Job Title: Azure Data Architect
Job Type: Full-Time
Work Mode: Hybrid
Location: Bengaluru, Hyderabad, Chennai
Experience: 12 – 18 Years
Role Overview
The Data Architect is responsible for designing and governing enterprise-scale data architectures that enable secure, scalable, and high-performance data solutions with Databricks on cloud platform. This role focuses on building modern data platforms, driving best practices, and ensuring alignment with business objectives across analytics, engineering, and governance teams.
Key Responsibilities
Architecture & Strategy
- Define the enterprise data architecture vision and standards for Lakehouse and cloud-native platforms.
- Develop reference patterns for ingestion, transformation, modeling, and governance using Databricks
- Drive adoption of modern frameworks such as DBT for transformation and Airflow for orchestration.
- Enable privacy-preserving analytics through Clean Room solutions and architect reusable data products.
- Ensure designs support scalability, cost optimization, and future-proofing for advanced analytics and AI.
- Drive adoption of Medallion architecture and advanced Lakehouse capabilities (Photon, Delta Live Tables, AI/BI).
- Drive API-based integrations for data services and interoperability.
- Evaluate Databricks features, cost models, runtimes, governance controls, and roadmap impact.
Technical Design Leadership
- Provide architectural guidance to engineering teams for building pipelines and APIs.
- Establish reusable frameworks for ETL/ELT, streaming, and batch processing.
- Integrate Power BI for analytics and reporting, ensuring seamless connectivity with Lakehouse architecture.
- Implement telemetry-driven observability using Splunk/Datadog and enforce DevOps best practices for CI/CD.
- Guide teams on modular designs leveraging Microservices, containerization (Docker/Kubernetes), and infrastructure automation (Terraform) as good-to-have capabilities.
- Review design specifications, data models, pipeline patterns, and solution architectures across squads.
- Ensure cloud-native designs aligned with AWS platform best practices.
Governance, Security & Optimization
- Define standards for data governance, lineage, metadata, and cataloging (e.g., Atlan, Unity Catalog).
- Implement security policies, IAM controls, and compliance frameworks across cloud environments.
- Optimize performance and cost through cluster strategy, workload tuning, and automation.
- Establish observability and telemetry frameworks for operational health and proactive issue resolution.
Cross-Functional Collaboration
- Partner with enterprise architects, product owners, and business stakeholders to validate architectural fit for new and existing use cases.
- Support migration strategies from legacy platforms to modern architectures.
- Collaborate with analytics and BI teams to ensure alignment between data architecture and business objectives.
- Support pre-sales, estimations, and sizing for new programs and migrations
AI/LLM Enablement (Advantage)
- Design frameworks for AI-driven automation, metadata enrichment, and data quality validation.
- Enable integration with Agentic AI-based tools for code generation and operational efficiency.
- Prepare architecture for advanced AI capabilities such as model serving and vector search within Lakehouse environments.
Required Skills & Experience
- 12–18+ years in data engineering/architecture with 4–6+ years in Databricks.
- Clean Room solutions, Data Products architecture, Telemetry data frameworks, API design and integration
- Strong understanding of data governance, lineage, metadata, and cataloging platforms.
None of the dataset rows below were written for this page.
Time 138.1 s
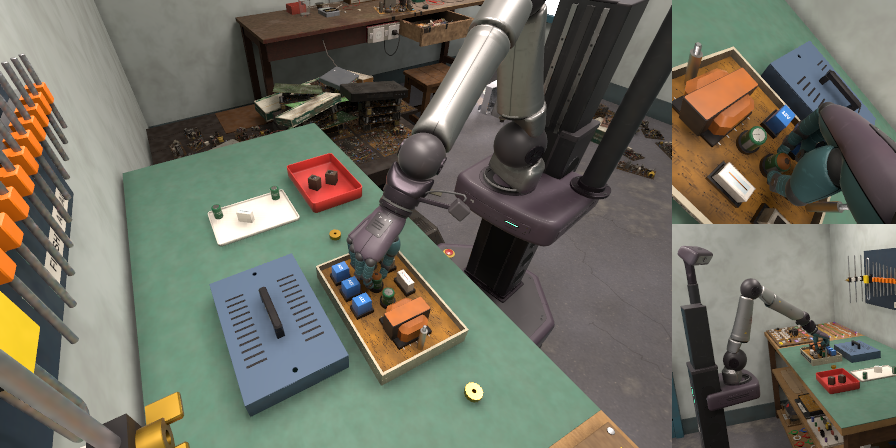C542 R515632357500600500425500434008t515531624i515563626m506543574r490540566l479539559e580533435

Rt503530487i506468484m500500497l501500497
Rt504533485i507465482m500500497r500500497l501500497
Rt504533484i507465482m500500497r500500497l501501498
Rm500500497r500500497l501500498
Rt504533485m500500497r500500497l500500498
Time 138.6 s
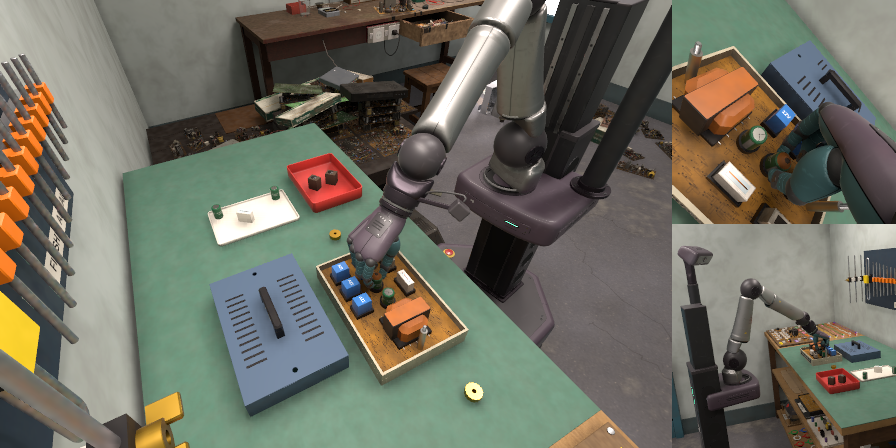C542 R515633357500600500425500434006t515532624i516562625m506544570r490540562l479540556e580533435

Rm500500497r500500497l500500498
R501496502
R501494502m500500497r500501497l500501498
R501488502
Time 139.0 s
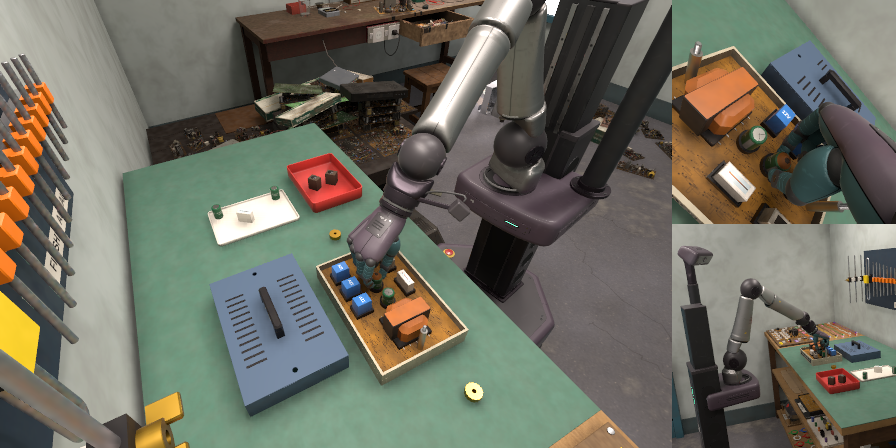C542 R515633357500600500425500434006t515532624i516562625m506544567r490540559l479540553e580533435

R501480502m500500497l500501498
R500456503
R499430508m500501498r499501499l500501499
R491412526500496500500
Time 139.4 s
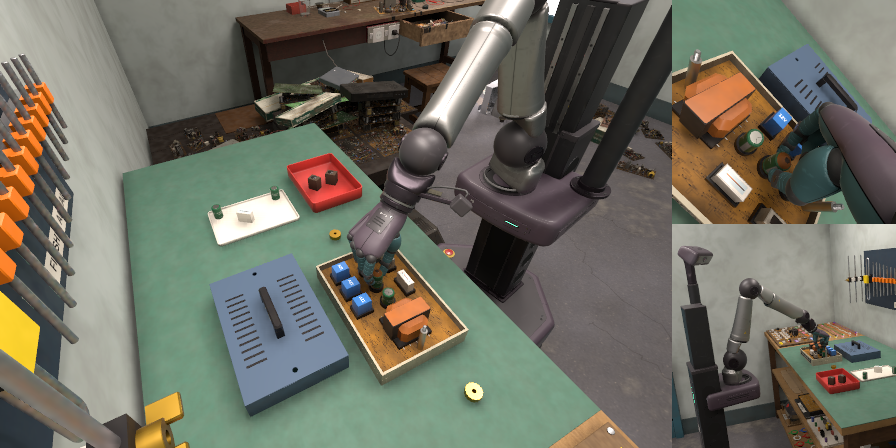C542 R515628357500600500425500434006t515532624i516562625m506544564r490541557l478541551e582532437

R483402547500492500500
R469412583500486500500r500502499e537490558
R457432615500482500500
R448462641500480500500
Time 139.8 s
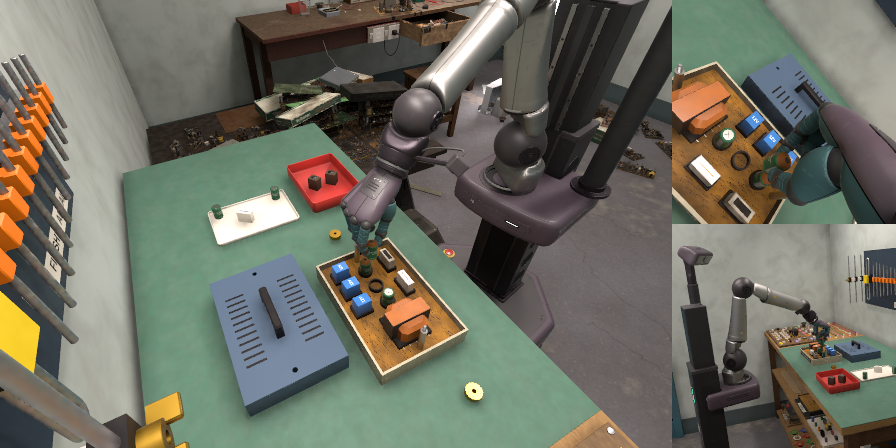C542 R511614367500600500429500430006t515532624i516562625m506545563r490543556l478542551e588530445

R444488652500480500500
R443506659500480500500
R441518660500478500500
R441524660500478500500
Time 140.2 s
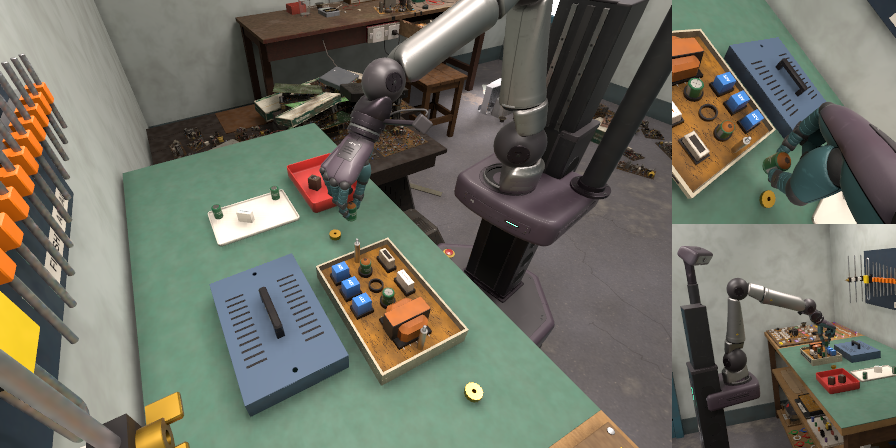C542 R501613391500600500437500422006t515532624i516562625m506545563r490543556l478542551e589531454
- Hands-on experience designing enterprise-scale Lakehouse platforms.
- Experience guiding teams of Tech Leads and Engineers.
Deep expertise in:
- Python, PySpark, Spark SQL, Databricks (Lakehouse architecture, Delta Lake, Unity Catalog), SQL (advanced query optimization and modeling)
- AWS / Azure (data services, IAM, networking), Airflow (workflow orchestration)
- Streaming, batch, and real-time architectures
- Splunk/Datadog (observability and telemetry), DevOps (CI/CD, automation)
- Power BI (analytics and visualization), DBT (data transformation)
Good to have:
- Java
- Atlan (data cataloging and governance)
- Microservices architecture
- Docker/Kubernetes (containerization and orchestration)
- Terraform (infrastructure as code)
Preferred Qualifications (Optional)
- Databricks Certified Data Engineer Professional or Databricks Architect certification.
- AWS / Azure certifications.
- Knowledge of LLMs, agentic frameworks, or GenAI automation (strong advantage).